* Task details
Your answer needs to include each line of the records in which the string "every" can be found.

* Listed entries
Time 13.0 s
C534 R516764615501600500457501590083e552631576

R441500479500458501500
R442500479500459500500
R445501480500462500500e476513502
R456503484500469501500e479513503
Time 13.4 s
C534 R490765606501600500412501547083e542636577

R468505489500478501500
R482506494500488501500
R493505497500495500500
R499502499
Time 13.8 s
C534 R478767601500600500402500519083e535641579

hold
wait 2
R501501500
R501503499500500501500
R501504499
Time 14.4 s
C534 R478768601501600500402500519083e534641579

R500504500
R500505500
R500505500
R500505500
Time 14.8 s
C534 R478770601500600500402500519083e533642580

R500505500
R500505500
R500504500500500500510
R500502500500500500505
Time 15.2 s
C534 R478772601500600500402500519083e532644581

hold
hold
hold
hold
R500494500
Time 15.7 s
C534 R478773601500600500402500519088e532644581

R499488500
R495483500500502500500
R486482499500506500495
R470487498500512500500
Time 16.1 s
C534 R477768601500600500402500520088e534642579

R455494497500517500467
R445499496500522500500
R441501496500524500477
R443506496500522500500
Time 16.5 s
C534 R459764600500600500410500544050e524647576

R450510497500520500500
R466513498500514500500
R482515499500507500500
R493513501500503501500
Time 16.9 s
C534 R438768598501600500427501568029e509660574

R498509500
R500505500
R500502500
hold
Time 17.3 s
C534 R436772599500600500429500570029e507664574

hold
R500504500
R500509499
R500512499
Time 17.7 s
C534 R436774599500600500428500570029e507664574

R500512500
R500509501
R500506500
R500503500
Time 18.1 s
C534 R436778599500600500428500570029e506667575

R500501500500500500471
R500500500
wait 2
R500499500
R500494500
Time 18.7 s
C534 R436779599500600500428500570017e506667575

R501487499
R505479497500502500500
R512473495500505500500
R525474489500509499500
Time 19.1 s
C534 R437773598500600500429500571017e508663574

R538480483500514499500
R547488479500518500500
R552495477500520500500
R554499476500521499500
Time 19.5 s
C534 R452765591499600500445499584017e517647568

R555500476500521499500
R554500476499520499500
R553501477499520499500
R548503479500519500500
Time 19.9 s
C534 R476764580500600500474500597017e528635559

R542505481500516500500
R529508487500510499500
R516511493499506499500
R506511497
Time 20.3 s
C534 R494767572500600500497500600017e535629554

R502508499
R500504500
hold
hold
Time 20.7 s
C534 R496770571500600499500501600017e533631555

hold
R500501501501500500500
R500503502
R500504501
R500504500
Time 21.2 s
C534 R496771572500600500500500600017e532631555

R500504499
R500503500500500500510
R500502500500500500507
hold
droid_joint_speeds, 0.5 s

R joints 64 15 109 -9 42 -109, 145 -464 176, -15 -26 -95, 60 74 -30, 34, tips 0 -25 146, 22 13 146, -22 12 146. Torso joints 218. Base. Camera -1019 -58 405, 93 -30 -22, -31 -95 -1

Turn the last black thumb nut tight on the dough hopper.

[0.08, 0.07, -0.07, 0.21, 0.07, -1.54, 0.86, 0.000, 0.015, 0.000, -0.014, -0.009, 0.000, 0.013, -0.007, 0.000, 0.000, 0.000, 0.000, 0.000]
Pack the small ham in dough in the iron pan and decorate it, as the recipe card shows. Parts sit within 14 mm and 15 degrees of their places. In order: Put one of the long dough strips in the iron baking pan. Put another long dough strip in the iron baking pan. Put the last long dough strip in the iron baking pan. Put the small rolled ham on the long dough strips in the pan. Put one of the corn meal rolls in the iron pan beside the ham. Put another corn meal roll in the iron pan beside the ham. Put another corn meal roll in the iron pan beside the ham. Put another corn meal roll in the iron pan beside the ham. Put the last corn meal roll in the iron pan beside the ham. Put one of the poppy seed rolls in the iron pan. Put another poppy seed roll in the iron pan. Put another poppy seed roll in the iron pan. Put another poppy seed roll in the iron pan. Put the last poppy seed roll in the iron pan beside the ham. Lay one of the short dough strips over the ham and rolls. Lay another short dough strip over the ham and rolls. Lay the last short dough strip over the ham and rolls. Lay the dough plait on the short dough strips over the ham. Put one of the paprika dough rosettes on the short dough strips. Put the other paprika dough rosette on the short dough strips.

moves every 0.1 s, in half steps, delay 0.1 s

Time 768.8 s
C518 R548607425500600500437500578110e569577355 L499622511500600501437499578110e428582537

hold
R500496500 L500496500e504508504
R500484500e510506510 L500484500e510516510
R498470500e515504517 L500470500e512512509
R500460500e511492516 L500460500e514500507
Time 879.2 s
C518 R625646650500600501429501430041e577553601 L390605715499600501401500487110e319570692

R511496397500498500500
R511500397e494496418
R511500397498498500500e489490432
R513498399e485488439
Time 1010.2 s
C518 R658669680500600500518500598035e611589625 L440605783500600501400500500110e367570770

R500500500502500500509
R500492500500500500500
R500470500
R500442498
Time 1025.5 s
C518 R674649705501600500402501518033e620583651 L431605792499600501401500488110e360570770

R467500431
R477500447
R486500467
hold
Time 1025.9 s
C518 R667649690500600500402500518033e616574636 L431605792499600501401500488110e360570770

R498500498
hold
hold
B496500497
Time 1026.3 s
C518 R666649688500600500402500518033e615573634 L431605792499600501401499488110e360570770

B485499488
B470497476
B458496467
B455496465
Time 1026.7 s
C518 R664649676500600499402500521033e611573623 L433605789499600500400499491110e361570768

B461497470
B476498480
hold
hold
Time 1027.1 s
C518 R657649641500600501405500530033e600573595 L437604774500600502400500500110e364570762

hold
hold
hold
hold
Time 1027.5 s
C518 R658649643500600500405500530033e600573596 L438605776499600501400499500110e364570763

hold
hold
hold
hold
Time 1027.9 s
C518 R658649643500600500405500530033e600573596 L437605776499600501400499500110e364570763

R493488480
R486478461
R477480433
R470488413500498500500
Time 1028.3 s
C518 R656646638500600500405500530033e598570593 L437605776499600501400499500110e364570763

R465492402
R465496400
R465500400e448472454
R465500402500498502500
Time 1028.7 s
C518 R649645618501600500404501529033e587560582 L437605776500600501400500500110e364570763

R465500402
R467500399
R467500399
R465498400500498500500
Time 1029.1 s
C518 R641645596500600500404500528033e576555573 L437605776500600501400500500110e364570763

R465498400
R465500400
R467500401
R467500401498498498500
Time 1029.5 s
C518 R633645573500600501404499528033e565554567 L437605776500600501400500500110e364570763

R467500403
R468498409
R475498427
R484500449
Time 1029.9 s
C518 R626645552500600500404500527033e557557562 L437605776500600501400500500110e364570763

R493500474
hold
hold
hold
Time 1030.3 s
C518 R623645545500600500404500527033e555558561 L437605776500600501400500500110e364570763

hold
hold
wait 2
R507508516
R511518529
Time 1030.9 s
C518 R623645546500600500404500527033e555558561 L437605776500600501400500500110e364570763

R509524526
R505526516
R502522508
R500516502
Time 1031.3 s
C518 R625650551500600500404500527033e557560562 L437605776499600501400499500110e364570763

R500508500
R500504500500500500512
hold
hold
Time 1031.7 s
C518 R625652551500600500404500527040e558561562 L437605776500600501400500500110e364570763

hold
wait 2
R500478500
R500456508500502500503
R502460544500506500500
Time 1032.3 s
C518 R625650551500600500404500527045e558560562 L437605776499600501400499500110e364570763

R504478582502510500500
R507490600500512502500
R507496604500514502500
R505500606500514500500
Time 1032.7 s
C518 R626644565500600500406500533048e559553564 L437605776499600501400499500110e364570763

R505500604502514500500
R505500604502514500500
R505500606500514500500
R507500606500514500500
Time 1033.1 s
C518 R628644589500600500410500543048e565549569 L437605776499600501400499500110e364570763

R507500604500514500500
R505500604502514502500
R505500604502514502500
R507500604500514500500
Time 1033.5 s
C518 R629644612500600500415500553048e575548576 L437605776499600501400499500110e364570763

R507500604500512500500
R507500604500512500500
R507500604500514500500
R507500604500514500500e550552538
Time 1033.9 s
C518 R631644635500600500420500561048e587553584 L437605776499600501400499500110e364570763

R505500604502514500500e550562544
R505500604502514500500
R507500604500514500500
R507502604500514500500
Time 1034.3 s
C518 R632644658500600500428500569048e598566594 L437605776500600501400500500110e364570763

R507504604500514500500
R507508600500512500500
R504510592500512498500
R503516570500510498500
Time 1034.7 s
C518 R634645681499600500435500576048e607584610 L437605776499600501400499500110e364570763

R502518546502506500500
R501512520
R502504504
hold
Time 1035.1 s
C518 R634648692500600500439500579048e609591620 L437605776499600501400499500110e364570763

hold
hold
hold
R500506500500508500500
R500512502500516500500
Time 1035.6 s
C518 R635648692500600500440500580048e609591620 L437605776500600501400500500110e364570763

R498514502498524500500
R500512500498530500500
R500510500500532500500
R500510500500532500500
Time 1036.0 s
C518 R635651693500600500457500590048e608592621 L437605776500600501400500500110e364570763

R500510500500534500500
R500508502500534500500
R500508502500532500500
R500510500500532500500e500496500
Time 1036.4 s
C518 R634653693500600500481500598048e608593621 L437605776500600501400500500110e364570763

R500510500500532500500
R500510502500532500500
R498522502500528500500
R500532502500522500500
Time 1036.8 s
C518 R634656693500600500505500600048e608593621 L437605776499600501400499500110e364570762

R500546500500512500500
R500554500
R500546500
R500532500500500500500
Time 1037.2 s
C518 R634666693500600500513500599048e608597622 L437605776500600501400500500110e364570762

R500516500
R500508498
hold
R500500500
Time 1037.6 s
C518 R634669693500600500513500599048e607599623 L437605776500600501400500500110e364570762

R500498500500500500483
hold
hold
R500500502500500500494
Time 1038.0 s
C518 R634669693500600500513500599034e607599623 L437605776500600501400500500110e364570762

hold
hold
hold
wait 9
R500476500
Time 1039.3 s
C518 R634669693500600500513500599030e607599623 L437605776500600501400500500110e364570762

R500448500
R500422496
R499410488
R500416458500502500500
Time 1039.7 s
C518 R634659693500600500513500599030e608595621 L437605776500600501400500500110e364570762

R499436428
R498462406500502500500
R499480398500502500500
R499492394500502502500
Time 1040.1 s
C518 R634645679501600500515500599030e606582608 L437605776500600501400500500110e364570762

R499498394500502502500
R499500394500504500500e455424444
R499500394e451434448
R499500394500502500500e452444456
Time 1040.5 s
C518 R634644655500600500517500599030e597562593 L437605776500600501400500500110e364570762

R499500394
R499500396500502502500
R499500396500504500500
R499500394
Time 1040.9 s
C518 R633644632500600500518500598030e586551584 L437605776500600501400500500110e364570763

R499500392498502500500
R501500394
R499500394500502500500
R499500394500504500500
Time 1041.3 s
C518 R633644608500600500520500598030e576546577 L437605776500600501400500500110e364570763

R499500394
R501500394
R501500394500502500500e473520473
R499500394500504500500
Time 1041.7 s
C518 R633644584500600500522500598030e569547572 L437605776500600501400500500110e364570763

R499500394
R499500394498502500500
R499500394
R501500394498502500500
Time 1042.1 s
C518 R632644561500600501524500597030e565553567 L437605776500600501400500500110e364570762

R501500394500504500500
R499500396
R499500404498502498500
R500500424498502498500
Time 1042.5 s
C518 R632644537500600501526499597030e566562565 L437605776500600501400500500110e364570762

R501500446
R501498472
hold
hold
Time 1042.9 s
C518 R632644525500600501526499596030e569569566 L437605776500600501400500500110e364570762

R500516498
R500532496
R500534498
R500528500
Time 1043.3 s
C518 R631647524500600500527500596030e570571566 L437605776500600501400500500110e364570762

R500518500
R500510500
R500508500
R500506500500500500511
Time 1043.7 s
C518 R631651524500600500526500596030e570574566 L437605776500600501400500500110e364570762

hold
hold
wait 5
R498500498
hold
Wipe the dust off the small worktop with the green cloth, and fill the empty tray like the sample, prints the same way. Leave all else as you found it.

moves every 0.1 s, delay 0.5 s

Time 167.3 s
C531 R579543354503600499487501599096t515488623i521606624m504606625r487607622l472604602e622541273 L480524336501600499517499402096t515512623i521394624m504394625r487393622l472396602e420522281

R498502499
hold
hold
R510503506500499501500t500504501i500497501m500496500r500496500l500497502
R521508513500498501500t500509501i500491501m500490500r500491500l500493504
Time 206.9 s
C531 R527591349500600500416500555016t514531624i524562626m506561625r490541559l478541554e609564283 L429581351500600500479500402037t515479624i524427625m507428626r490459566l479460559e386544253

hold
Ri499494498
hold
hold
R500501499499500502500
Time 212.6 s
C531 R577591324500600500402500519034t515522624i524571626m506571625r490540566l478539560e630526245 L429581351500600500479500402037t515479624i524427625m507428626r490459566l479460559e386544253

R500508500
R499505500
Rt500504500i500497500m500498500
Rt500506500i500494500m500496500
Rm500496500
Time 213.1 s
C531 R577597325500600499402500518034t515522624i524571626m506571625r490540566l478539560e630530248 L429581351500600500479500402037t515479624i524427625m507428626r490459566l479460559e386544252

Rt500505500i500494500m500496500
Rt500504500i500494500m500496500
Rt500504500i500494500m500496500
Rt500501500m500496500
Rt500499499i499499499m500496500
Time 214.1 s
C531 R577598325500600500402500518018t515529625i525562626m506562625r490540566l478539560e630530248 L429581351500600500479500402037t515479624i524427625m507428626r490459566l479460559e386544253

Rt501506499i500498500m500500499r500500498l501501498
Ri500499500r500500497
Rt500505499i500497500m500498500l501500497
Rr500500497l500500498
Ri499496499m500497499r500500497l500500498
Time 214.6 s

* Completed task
moves every 0.1 s, in half steps, delay 0.1 s
moves every 0.1 s, delay 0.5 s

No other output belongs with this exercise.